Выбрать главу

23 декабря 1940 года Сталин созвал совещание высшего командного состава Красной армии. Идея, вне всяких сомнений, плодотворная, но генералы были парализованы страхом за свою жизнь. Маршал Тимошенко и наиболее энергичный генерал Красной армии Георгий Жуков, командовавший тогда Киевским военным округом, критиковали явную ошибочность советской военной стратегии. Они предложили вернуться к отвергнутым в свое время «глубоким» операциям, за которые ратовал талантливый Тухачевский. Жданов, основной советник Сталина практически по всем вопросам, в том числе и военным, начиная от гаубиц и кончая боевыми кораблями, начиная от войны с Финляндией и кончая культурой, представлял генсека на этом совещании генералов. Он доложил об обсуждении Сталину. На следующий день вождь вызвал военных к себе. Иосиф Виссарионович редко засыпал раньше четырех часов утра. Он признался генералам, что под впечатлением совещания в предыдущую ночь так и не мог сомкнуть глаз. Тимошенко испуганно ответил, что Сталин накануне одобрил его выступление.

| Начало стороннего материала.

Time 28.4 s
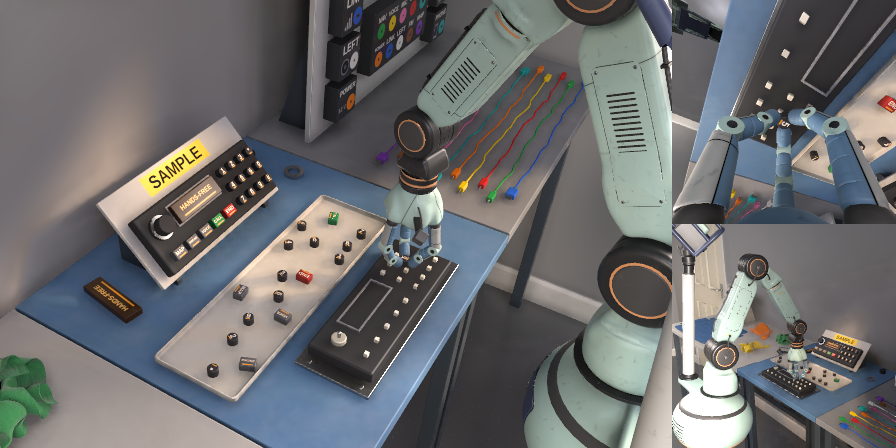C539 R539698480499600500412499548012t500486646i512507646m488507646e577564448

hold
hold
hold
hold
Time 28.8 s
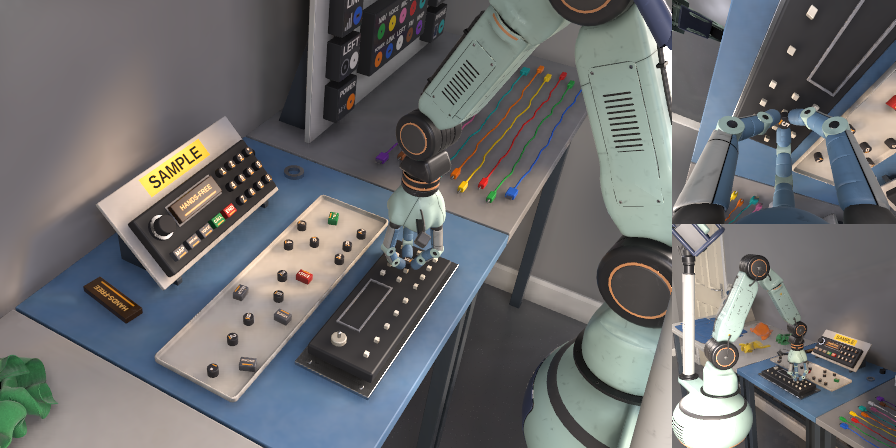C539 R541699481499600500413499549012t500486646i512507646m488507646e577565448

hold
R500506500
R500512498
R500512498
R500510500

– Неужели вы думаете, что у меня есть время читать все бумаги, которые приносят мне на подпись, – раздраженно сказал Сталин.

Впрочем, он находил время утверждать планы по перевооружению армии и проведению больших маневров. Эти учения еще больше показали слабость Красной армии. Сталин был так рассержен, что 13 января 1941 года вызвал к себе генералов, не дав им времени подготовиться. Начальник Генерального штаба Мерецков часто запинался во время доклада. Было видно, что он не готов к выступлению.

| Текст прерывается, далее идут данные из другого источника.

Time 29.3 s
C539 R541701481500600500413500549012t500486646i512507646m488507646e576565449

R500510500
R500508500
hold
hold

– Ну и кто в конце концов победил? – недовольно спросил вождь.

Мерецков медлил с ответом. Он явно боялся сказать что-то невпопад. Медлительность генерала разозлила Сталина.

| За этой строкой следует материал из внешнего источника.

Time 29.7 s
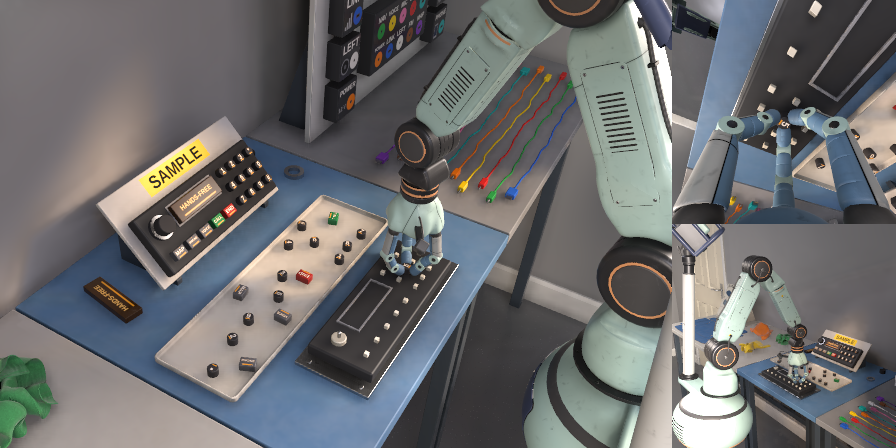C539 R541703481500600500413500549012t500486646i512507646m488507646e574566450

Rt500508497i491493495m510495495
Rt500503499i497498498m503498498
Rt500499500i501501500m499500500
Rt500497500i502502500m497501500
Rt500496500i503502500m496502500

– Здесь мы не только можем, но и должны говорить о реальном положении дел в нашей армии! – взорвался он. – Боюсь, вся наша беда заключается в том, что у нас плохой начальник штаба.

Он снял Мерецкова с поста прямо во время совещания. Атмосфера стала еще напряженнее, когда маршал Кулик заявил, что танкам, по его мнению, уделяется чересчур много внимания. Будущее же войны, он был твердо уверен, заключается в орудиях на конной тяге. В это трудно поверить, но на совещаниях на самом высшем уровне советские военачальники после двух немецких блицкригов, в которых танки сыграли решающую роль, и всего за шесть месяцев до начала войны с Германией обсуждали такие вопросы! Сталин во многом был виноват лично. Он поддерживал не тех людей. Григорий Кулик был одной из его кадровых ошибок. Но и сейчас, когда, казалось бы, все было очевидно, вождь, как обычно, попытался переложить свою вину на других.

– Товарищ Тимошенко, до тех пор пока в нашем военном руководстве будет существовать такая неразбериха, всякая механизация обречена на провал, – хмуро бросил он.

Тимошенко ответил, что неразбериха только у Кулика, остальным же все ясно и понятно. Тогда Сталин повернулся к своему старому другу.

– Кулик выступает против моторов. Складывается такое впечатление, будто он выступает против тракторов и поддерживает деревянную соху. Современная война будет войной двигателей, а не лошадей! – нравоучительно проговорил он.

На следующий день сорокапятилетний генерал Жуков явился в Маленький уголок по срочному вызову Сталина. Его ждало новое назначение. Вождь сделал Жукова начальником Генштаба. Георгий Жуков попытался отказаться, но Сталин, на которого большое впечатление произвела победа, одержанная генералом над японцами при Халхин-Голе, настаивал.

Георгий Константинович Жуков, боевой генерал, которому предстояло стать главным полководцем Второй мировой войны, был еще одним представителем плеяды кавалеристов времен Гражданской войны. С конца двадцатых годов ему начал покровительствовать Семен Буденный. Сын бедного сапожника, коммунист до мозга костей, он сумел выжить в годы Большого террора при помощи все того же Буденного. У Сталина и этого никогда не устающего мужчины, невысокого роста, с широкими плечами и простым крестьянским лицом, имелась одна общая черта – оба были очень жестокими. Среди большинства других советских военачальников Георгий Жуков выделялся еще и полным равнодушием к своим потерям. Однако ему не хватало сталинских хитрости и садизма. Он был эмоционален и храбр, часто не соглашался с Иосифом Виссарионовичем. Тот уважал способности генерала и многое ему прощал.